There’s nothing worse than having your show fail quality control due to a tiny tick in the dialog. What a silly thing to reject an entire episode for! But sadly, it happens. And once the QC operator finds one tick, suddenly they are hearing ticks and clicks everywhere in your mix! Fortunately we now have tools to easily pre-empt such rejections before they even have a chance. Just combine some iZotope RX and some AudioSuite handles and you’re good to go! Let’s check out an example workflow.
Ticks can be a sneaky and nasty thing. You can often miss them when mixing on your monitor speakers, but they’re clear and obvious to the QC operator listening back on headphones. Of course, mixing on headphones is a bad idea, so you can’t just tackle the problem that way.
And even when you do catch them during your mix, it’s frustrating to have to stop what you’re doing just to clean them up. Also, the old-fashioned method of using the pencil tool to draw them out is slow and laborious. Fortunately today’s most popular suite of noise-reduction plugins, iZotope RX3, has some excellent tools for dealing with ticks and clicks. The two components best-suited to this task are quite logically named iZotope De-clicker and De-crackler.
These two plugins are incredibly easy and powerful, each barely requiring any adjustment to get good results. You can use either plugin as a live AAX insert; but you’re probably better off going AudioSuite both for the sake of reducing load on your processor and for a cleaner workflow.
Again, in the olden days of noise reduction in Pro Tools, going the AudioSuite route was truly painful. You could either process all your audio dailies before even editing anything, which could take hours and hours to process (not to mention creating TONS of new media to eat up your hard drive!), or do it after editing and lock yourself into your edit due to AudioSuite rendering only the audio on-screen and not any handles. Or the likeliest answer is that you’d first open the handles of each clip, process the noise reduction, and then put back the handles. For. Every. Clip. One. At. A. Time. Ugh!
But as of Pro Tools 10, we finally have AudioSuite handles! So now the flow is super-easy. First, just edit the dialog like normal.
Next, preserve a copy of all your hard dialog editing work using playlists. This way, if the noise reduction was over-done in a certain area, you can quickly and easily get back to the original. Do this by selecting all your dialog tracks, holding Option+Shift, clicking the down-arrow to the right of any track’s name on the Edit Window, and choosing “Duplicate.”
Now you can quickly revert any track to its original pre-iZotope state if needed.
Lastly, simply select all the dialog for your entire session and process it with the AudioSuite plugin of your choice! Make sure that the plugin is set up to “create individual files” on the Processing Output Mode selector, and to go “clip by clip” on the Processing Input Mode selector:
Lastly make sure you’re set to process handles of some duration, instead of “whole file.” 5 seconds or so is probably good:
Then just select everything and hit Render! Time to get a cup of coffee…

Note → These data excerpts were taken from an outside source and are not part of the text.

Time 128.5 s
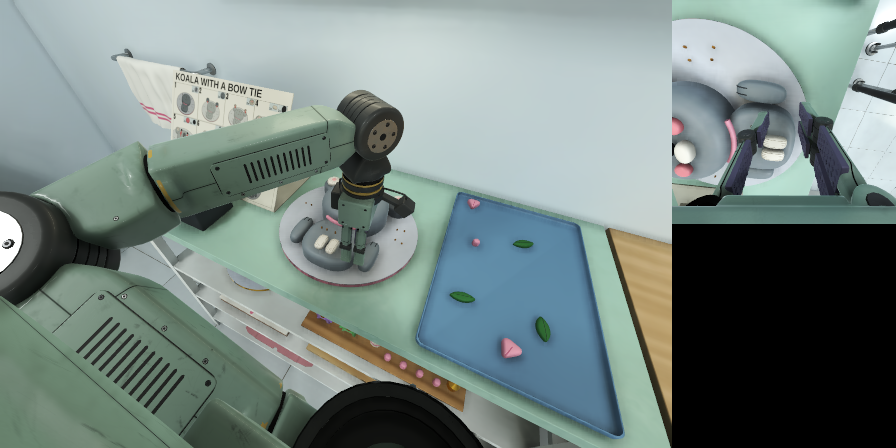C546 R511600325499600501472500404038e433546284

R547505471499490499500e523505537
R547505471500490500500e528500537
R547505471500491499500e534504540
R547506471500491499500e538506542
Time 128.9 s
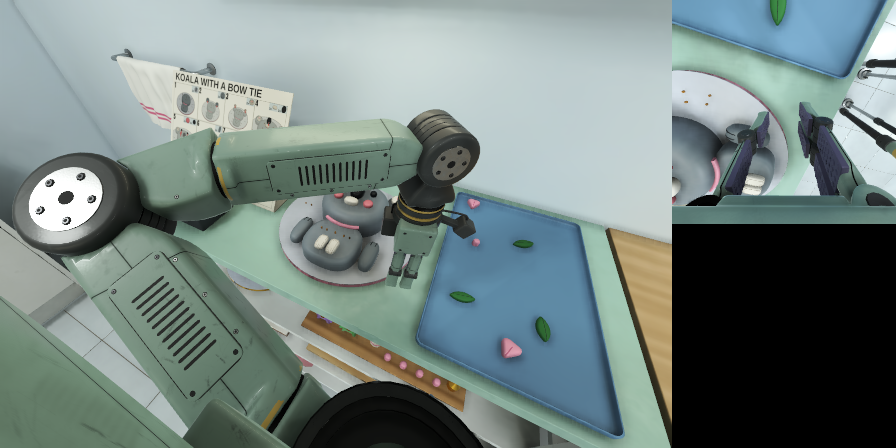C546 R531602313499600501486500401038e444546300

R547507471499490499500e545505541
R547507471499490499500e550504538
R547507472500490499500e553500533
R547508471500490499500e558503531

And that’s it! Now you’ve washed all the ticks and clicks out of your entire mix, without even having to think about it! This is a fine workflow for ticks and crackle, where you will almost certainly be happy with the results. It’s not as effective for broadband noise reduction, however, as that tends to require much greater attention on a case-by-case basis.
But for simply removing those annoying ticks and clicks that always seem to be hiding in your dialog somewhere, this trick can’t be beat!